Home > Mystery > The Language of Cannibals > Page 24
The Language of Cannibals Page 24

by George C. Chesbro


  Tommy Barrett, from what I could tell by simply looking at him, wasn’t in the same league. Not as far as experience was concerned. They contrasted, yet somehow they matched perfectly. I guessed they were happy together.

  Of one thing I was certain: Neither one of them used drugs, at least not on a regular basis, and even then not the hard stuff. I can spot most serious heads a block away, if not by needle tracks then by the pupils of the eyes, the pallor of the skin, nervous mannerisms, or any one of a hundred other traits that are apparent to the trained observer.

  Whatever the couple’s problems, drugs wasn’t one of them. And, if Tommy Barrett was a notorious pusher, what was he doing in the middle of St. Mark’s Square peddling charcoal sketches to tourists?

  And what was I doing in Italy?

  There was no doubt but that the elder Barrett had lied. But why? It seemed I had inherited a puzzle along with my retainer, and the shape of that puzzle was constantly changing. I decided to try some new pieces.

  I stepped forward and touched Elizabeth Hotaling gently on the arm, then leaned toward Tommy Barrett.

  “Excuse me,” I said quietly. “I’m Robert Frederickson. I wonder if I could talk to you privately? I won’t take much of your time.”

  “I don’t bargain on the price of the sketches, mister,” Barrett said without looking up. His tone was not hostile, simply businesslike.

  “The sketches are two dollars apiece, Mr. Frederickson,” the girl said. “That really isn’t very much, and it’s the best work you’ll find around here. If you’re interested in oils, we’d love to have you visit our apartment. I make excellent cappuccino.”

  “I’m sure you do, Miss Hotaling, and I’d like to see Mr. Barrett’s work, but first I’d like to talk to you.”

  I waited for the reaction that came; the man and woman exchanged quick glances. I followed up my lead. “You’re Elizabeth Hotaling and you’re Tommy Barrett,” I said, indicating the two of them. “I’m here to deliver a message from Tommy’s brother.”

  Barrett suddenly paused in the middle of a stroke, then carefully placed the piece of charcoal he’d been working with into the chalk tray of his easel.
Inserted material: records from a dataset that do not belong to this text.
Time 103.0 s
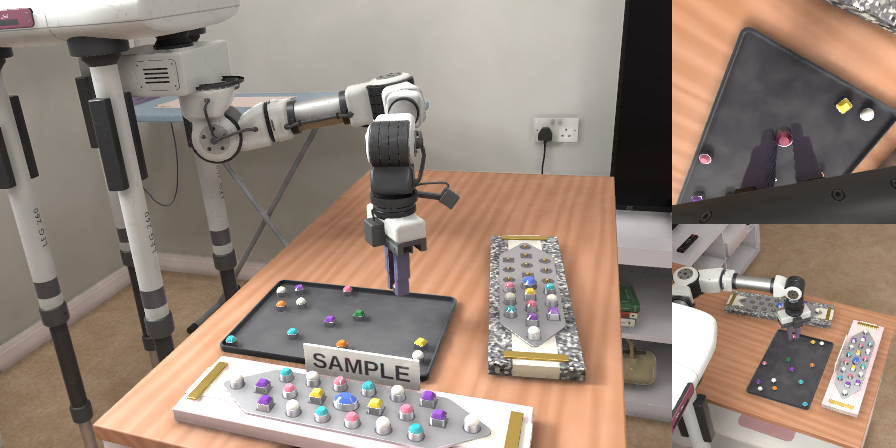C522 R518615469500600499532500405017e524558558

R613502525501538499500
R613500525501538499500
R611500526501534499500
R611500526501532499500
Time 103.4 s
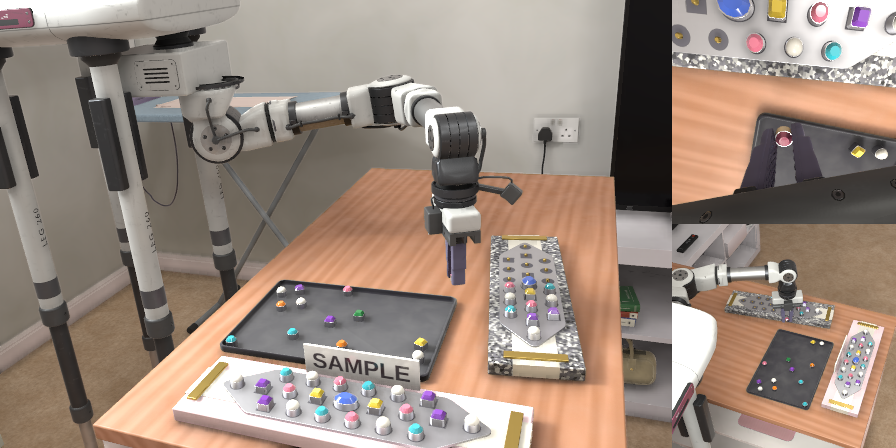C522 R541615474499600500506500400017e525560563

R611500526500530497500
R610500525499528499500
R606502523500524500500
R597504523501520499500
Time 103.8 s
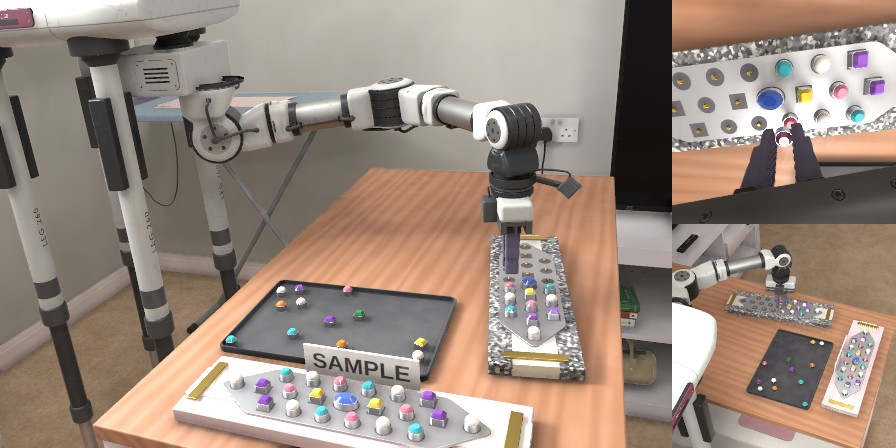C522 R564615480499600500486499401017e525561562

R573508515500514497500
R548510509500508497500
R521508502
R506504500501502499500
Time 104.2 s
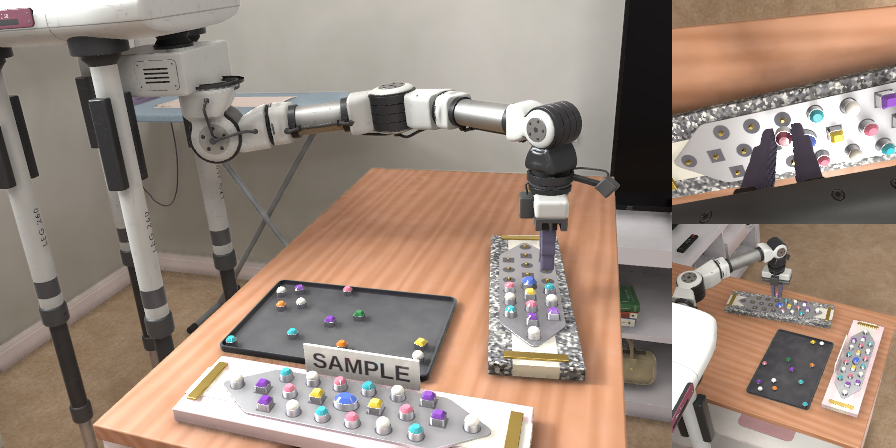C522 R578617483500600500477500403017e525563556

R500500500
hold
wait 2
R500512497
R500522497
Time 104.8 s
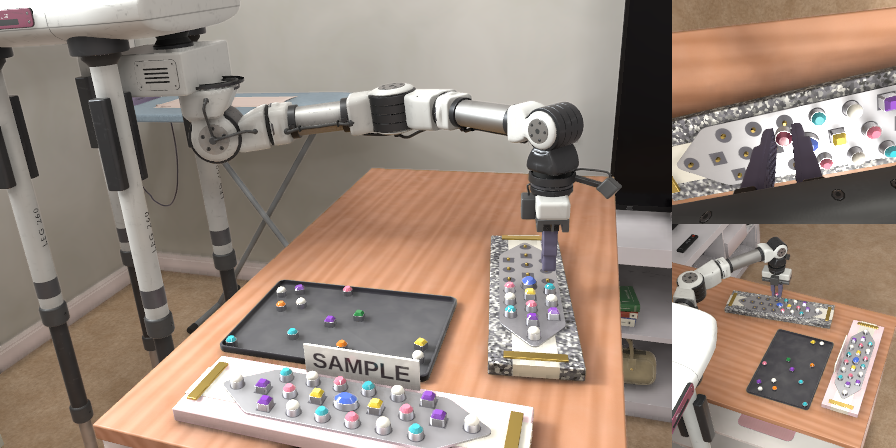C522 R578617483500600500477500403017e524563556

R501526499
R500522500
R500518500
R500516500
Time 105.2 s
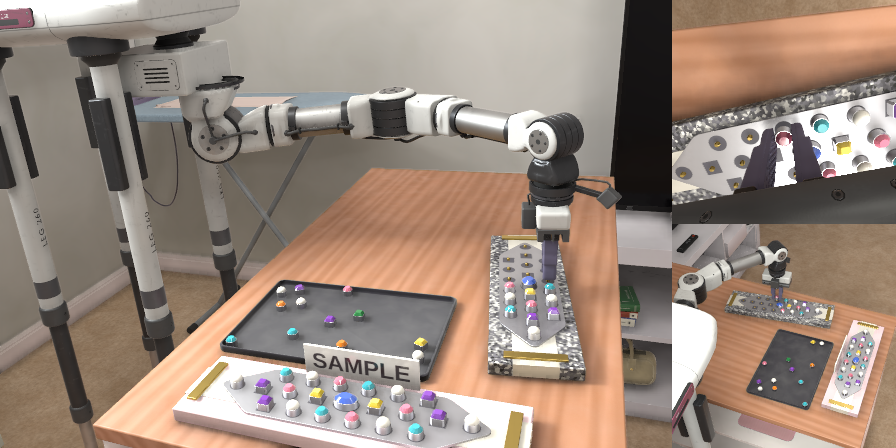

He slowly turned on his stool, away from the crowd. I walked around to the front of him, the girl trailing a few steps behind.

  “Who are you?” Barrett said softly, his eyes searching my face.

  “I gave you my name. I’m a private detective from New York. As I said, your brother sent me here to deliver a message.”

  “Mister, I don’t have a brother.”

  I can’t say I was surprised. That was the way the case had been going. Now the trick was to discover who the man in my office had been, and what game he was playing. I decided to go slow with Barrett and the girl; reactions were proving more reliable than words.

  “I’m sure you must know this man,” I said carefully, watching Barrett. “He’s big, over six feet. Snappy dresser. He talks good, but you can tell—”

  The description was meager but it had an immediate effect on the young painter and his girl friend. Elizabeth Hotaling let out a strangled sob and struck at my back with her fists. The blows didn’t hurt but they did distract me long enough to enable Tommy Barrett to bounce one of his wooden easel frames off the side of my head, knocking me to my knees. Barrett grabbed the girl’s hand, dragging her after him into the crowd.

  The blow had dazed me. Still, I would have been up and after them if it had not been for the man kneeling over me, his knee digging into the muscles of my arm.

  Even in this rather untenable situation, pain shrieking through every nerve end in my body, I couldn’t help but admire his technique; it was beautiful. To the crowd it must have seemed as though he was trying to help me; only I could see the ugly black sapper he pulled from beneath his sport coat, or the short, hard stroke that slammed into the base of my skull.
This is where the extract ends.